What is the Big-O for SQL select?


What is the Big-O for SQL select, for a table with n rows and for which I want to return m result?

And What is the Big-O for an Update, or delete, or Create operation?

I am talking about mysql and sqlite in general.


Solution

  • As you don't control the algorithm selected, there is no way to know directly. However, without indexes a SELECT should be O(n) (a table scan has to inspect every record which means it will scale with the size of the table).

    With an index a SELECT is probably O(log(n)) (although it would depend on the algorithm used for indexing and the properties of the data itself if that holds true for any real table). To determine your results for any table or query you have to resort to profiling real world data to be sure.
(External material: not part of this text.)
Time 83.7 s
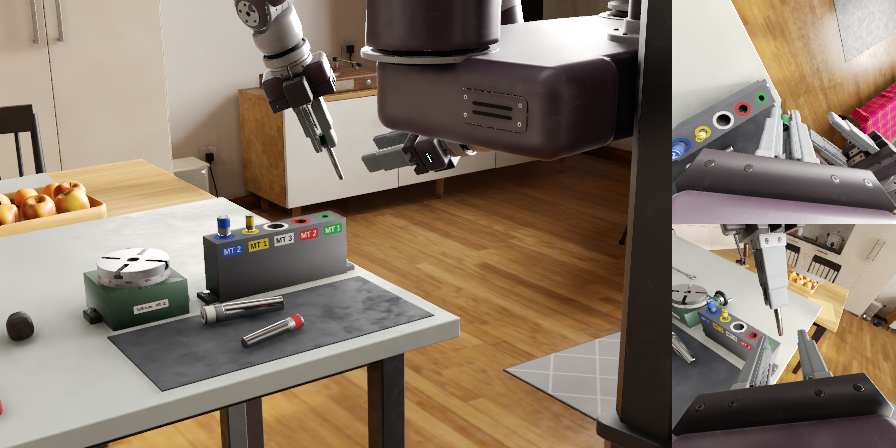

    INSERT without indexes should be very quick (close to O(1)) while UPDATE needs to find the records first and so will be slower (slightly) than the SELECT that gets you there.

    INSERT with indexes will probably again be in the ballpark of O(log(n)^2) when the index tree needs to be rebalanced, closer to O(log(n)) otherwise. The same slowdown will occur with an UPDATE if it affects indexed rows, on top of the SELECT costs.

    Edit: O(log(n^2)) = O(2log(n)) = O(log(n)) did you mean O(log(n)^2)?

    All bets are off once you are talking about JOIN in the mix: you will have to profile and use your databases query estimation tools to get a read on it. Also note that if this query is performance critical you should reprofile from time to time as the algorithms used by your query optimizer will change as the data load changes.

    Another thing to keep in mind... big-O doesn't tell you about fixed costs for each transaction. For smaller tables these are probably higher than the actual work costs. As an example: the setup, tear down and communication costs of a cross network query for a single row will surely be more than the lookup of an indexed record in a small table.

    Because of this I found that being able to bundle a group of related queries in one batch can have vastly more impact on performance than any optimization I did to the database proper.